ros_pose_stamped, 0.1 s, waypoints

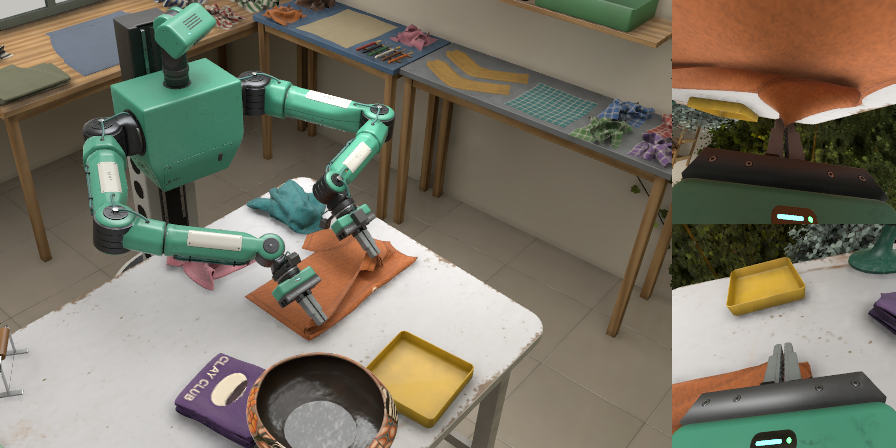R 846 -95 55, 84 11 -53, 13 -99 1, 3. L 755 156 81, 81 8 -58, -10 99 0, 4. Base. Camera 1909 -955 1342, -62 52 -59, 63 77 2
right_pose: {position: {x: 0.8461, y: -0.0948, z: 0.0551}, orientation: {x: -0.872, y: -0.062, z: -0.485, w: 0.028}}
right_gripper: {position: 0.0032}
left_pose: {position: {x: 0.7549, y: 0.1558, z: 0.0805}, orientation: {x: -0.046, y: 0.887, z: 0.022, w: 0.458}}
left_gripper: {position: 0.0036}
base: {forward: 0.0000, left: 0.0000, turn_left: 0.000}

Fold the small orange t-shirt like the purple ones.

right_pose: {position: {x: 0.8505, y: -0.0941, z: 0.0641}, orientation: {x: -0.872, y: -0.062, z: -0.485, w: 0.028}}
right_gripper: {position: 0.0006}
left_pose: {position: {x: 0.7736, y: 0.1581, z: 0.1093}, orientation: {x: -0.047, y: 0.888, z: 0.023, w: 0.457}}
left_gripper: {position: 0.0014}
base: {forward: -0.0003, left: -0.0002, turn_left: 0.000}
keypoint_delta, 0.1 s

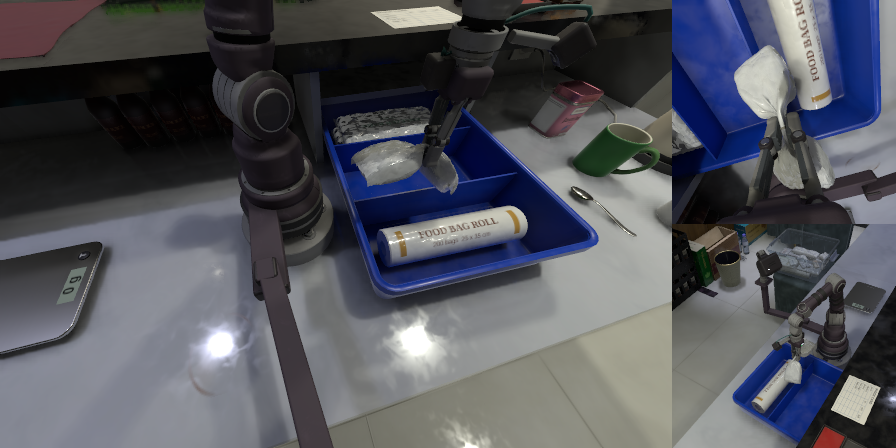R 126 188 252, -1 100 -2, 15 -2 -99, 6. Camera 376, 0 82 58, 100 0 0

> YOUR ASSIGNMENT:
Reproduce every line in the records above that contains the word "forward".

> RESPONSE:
base: {forward: 0.0000, left: 0.0000, turn_left: 0.000}
base: {forward: -0.0003, left: -0.0002, turn_left: 0.000}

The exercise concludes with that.